Plan A went awry, however, when the British arrested Kovner as he attempted to leave Palestine. Reichman decided to revert to Plan B–the killing of SS guards. On April 13, 1946, under a full moon, a handful of his group broke into a bakery near Nuremberg that provided bread for the Allies’ Stalag 13 POW camp. A man they had planted in the bakery had managed to hide under the floorboards several bottles of arsenic, which had been tested on a cat in Paris. (The cat died.) They sprinkled the white powder on the loaves of black rye bread that were headed for Stalag 13. (Reichman and his men knew that on Sundays the American soldiers at the camp received only plain white bread to eat.) Suddenly, hearing the banging of window shutters that had come loose, security guards arrived, and Reichman’s men fled. Three thousand loaves were shipped off anyway–the guards suspected a burglary, not a poisoning–and as a result some 2,000 of the 15,000 prisoners came down with food poisoning. None, apparently, died.

With the failure of these two plans, most of the Revenge group migrated to Palestine. A few pursued a Plan C: retribution against known Nazi war criminals. They were joined in this dark enterprise by some renegade members of the Jewish Brigade–Jews who lived in Palestine during the war and fought with the Allies under British command. Some brigade members had arrived in Italy at the war’s tail end and, arriving too late for combat, vented their revenge impulses by hunting down Gestapo and SS agents around the Italy-Austria border.

Eventually, these soldiers got hold of a Gestapo official who provided them with a list of names of Nazi men, their wartime activities, even their addresses. They proceeded to track down some of the SS men who had participated in the mass extermination of Jews and, on their own authority, kill them. Typically, they would dress up as British military policemen, drive to the home of the SS man, and ask him to come with them on some conventional business. Then they would shoot or suffocate him.

The vast majority of Jews, of course, did nothing of the sort–just like the vast majority of Czech, Pole, and American soldiers. As the historian Daniel Jonah Goldhagen has written, what is striking among Holocaust survivors was, in fact, the relative absence of avenging actions. The more common response among Jews was to devote themselves to Zionism as a bulwark against future persecution, or to engage in symbolic retribution (banning Wagner from Israeli national radio), or to pursue justice through the Nuremberg war crimes tribunals or other legitimate arenas of justice. Likewise, many Nazi war criminals were punished, sometimes with death, by Polish courts of law.

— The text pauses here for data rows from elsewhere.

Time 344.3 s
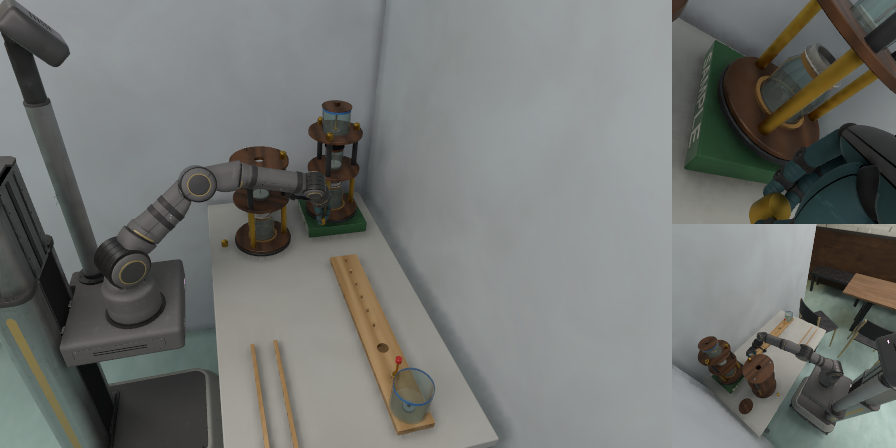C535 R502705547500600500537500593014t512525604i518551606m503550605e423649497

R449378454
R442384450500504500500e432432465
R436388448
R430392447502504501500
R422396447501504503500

It is always futile to try to draw practical lessons from history. Yet it seems possible that one reason Jewish acts of vengeance were relatively few was simply that the Nuremberg trials existed. Jews could take comfort that at least some of the most evil of their oppressors would be punished by a united world opinion. Other efforts to prosecute Nazi war criminals–from the apprehension of Adolf Eichmann in 1960 to the ongoing efforts of the Simon Wiesenthal Center and the U.S. Office of Special Investigations–continue the honorable policy of replacing lawless revenge with legitimate justice. Even so, it’s worth considering that a more vigorous pursuit of Serbian war criminals, while unlikely to stop every retaliatory killing, might nonetheless send a signal that the world believes justice to be a substitute–not an instrument–for revenge.